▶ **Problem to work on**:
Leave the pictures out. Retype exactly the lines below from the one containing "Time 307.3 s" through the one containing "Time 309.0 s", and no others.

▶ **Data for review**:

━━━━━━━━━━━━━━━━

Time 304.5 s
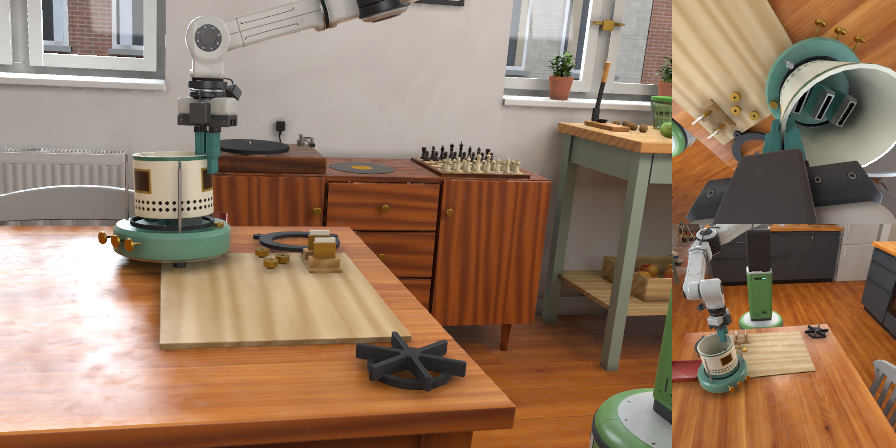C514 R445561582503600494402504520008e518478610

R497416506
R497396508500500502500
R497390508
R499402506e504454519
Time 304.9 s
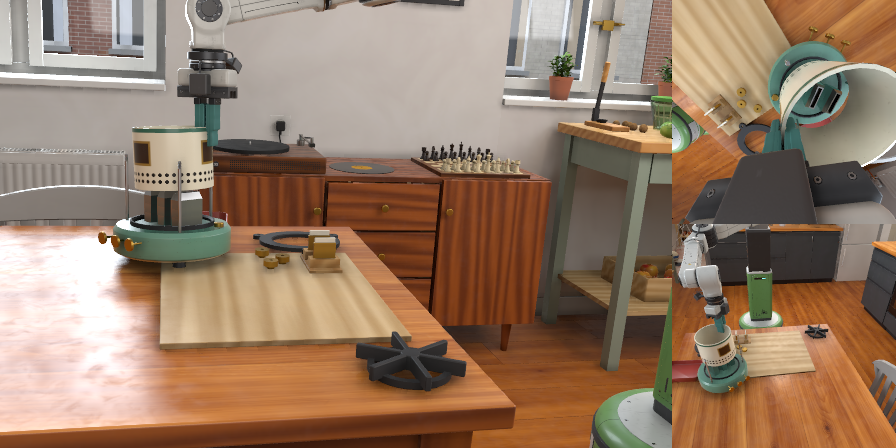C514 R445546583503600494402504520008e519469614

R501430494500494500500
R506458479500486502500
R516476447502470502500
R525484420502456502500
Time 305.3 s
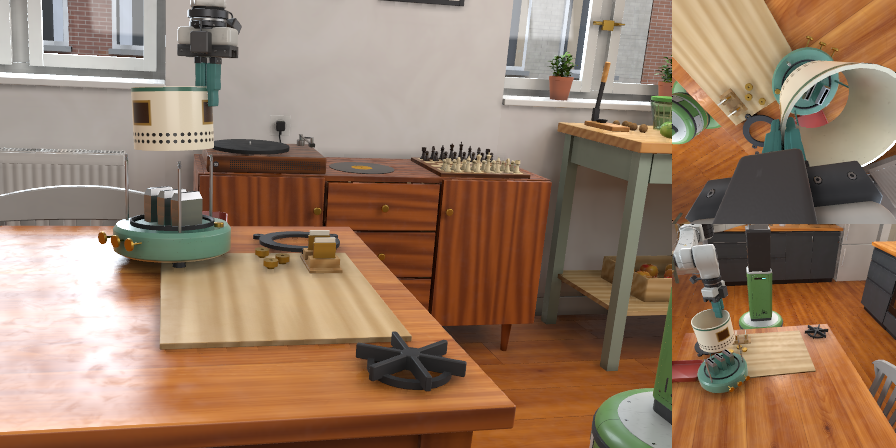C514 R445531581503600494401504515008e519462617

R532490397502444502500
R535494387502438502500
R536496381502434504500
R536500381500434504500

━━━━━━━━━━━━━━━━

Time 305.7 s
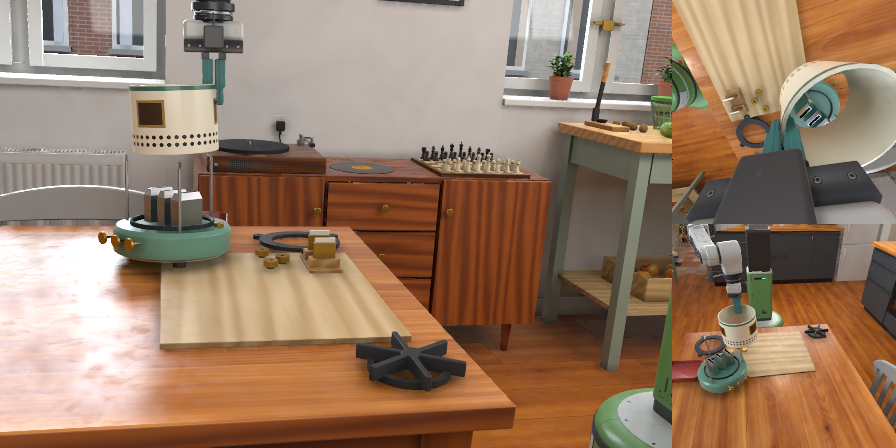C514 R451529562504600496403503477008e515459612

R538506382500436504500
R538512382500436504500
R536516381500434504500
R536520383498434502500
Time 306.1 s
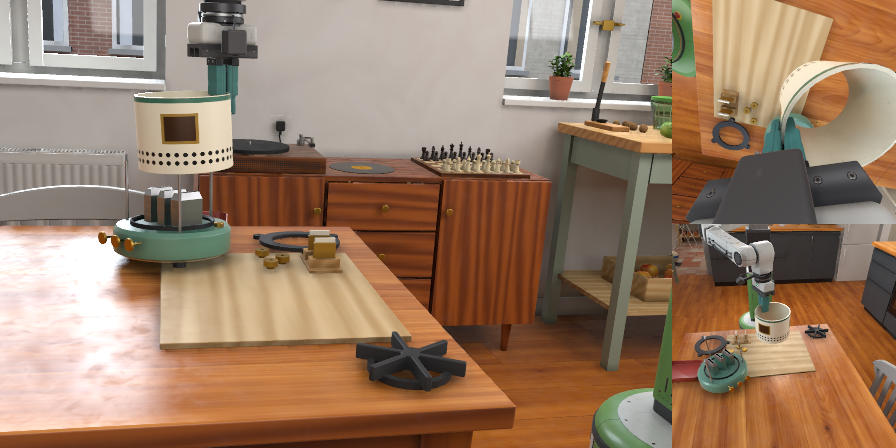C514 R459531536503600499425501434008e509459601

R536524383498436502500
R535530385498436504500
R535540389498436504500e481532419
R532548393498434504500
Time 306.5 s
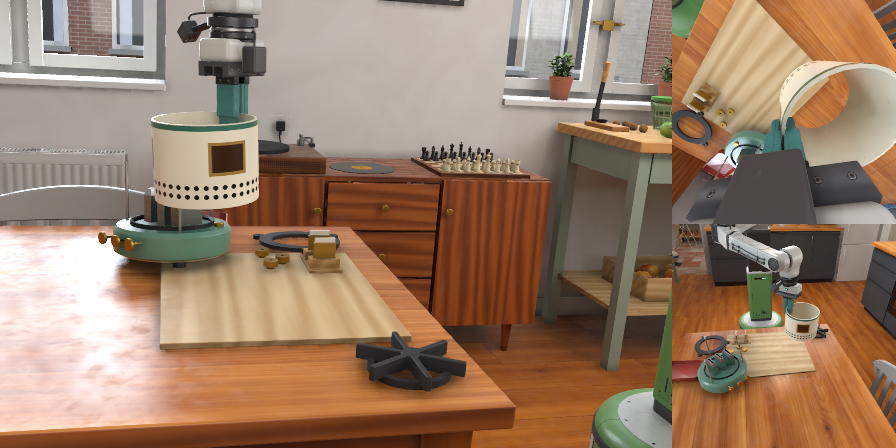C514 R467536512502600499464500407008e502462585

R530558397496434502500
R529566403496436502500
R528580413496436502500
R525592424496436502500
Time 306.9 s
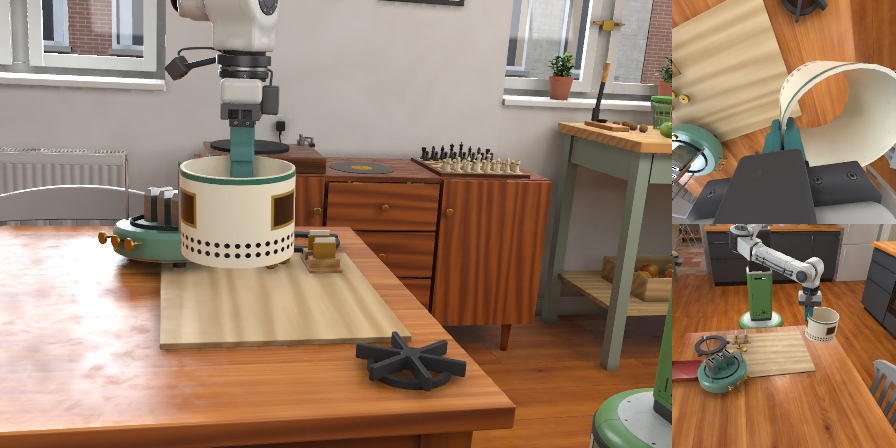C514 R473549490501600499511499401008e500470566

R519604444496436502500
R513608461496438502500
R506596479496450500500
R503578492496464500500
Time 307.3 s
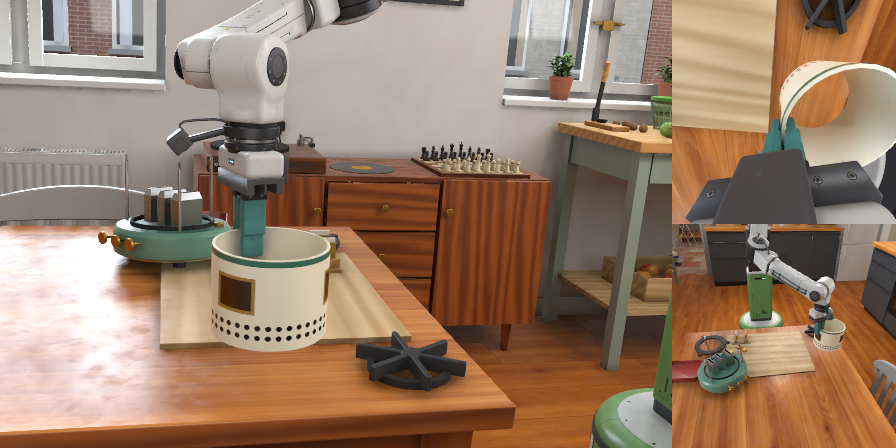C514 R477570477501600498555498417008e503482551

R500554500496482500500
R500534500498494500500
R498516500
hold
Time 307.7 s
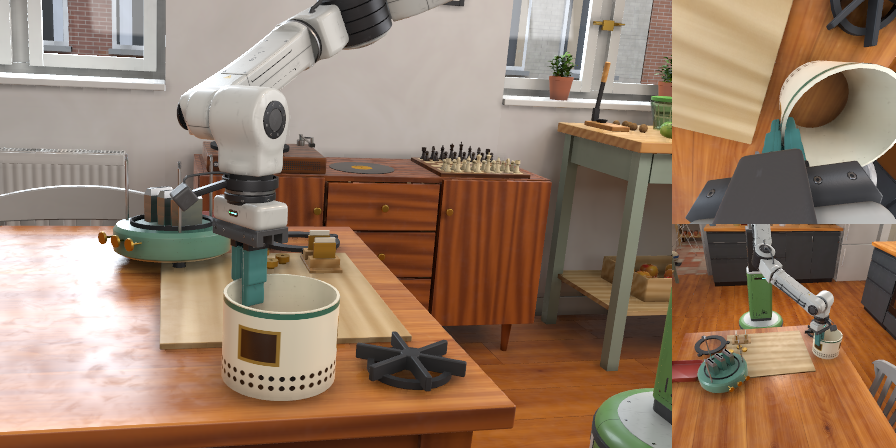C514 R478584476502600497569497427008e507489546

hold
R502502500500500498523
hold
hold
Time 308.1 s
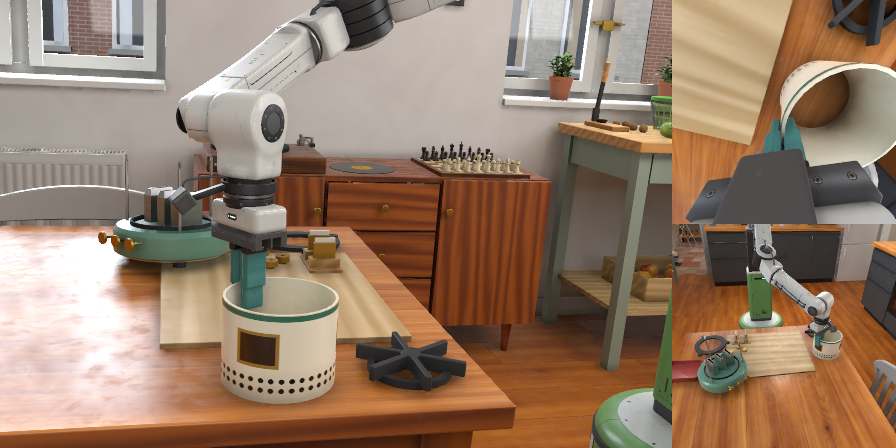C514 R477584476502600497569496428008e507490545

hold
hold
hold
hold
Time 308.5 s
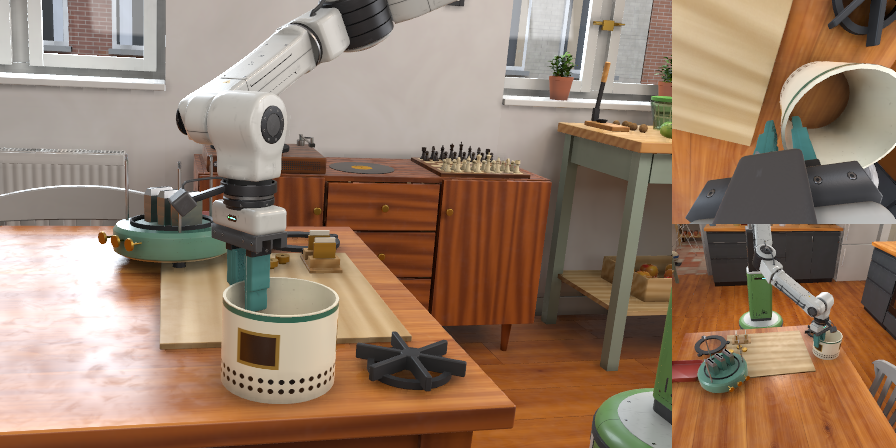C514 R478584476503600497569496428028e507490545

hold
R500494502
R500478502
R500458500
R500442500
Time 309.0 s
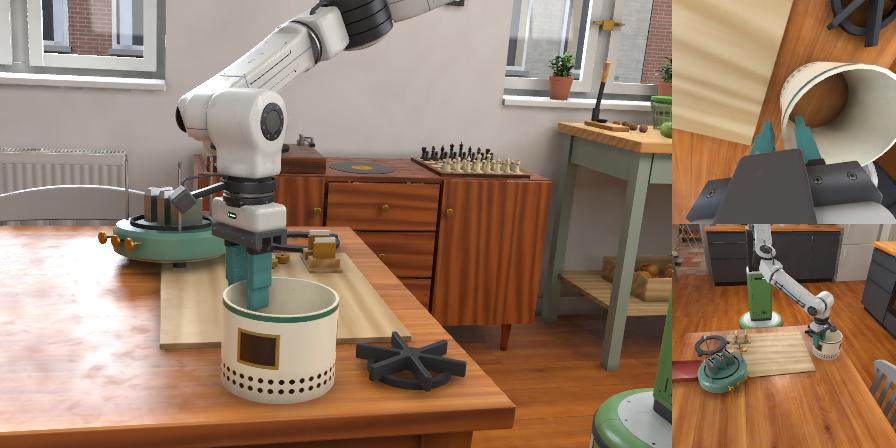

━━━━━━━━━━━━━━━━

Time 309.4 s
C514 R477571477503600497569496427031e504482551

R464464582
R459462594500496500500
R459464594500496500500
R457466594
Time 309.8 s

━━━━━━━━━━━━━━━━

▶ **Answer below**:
Time 307.3 s
C514 R477570477501600498555498417008e503482551

R500554500496482500500
R500534500498494500500
R498516500
hold
Time 307.7 s
C514 R478584476502600497569497427008e507489546

hold
R502502500500500498523
hold
hold
Time 308.1 s
C514 R477584476502600497569496428008e507490545

hold
hold
hold
hold
Time 308.5 s
C514 R478584476503600497569496428028e507490545

hold
R500494502
R500478502
R500458500
R500442500
Time 309.0 s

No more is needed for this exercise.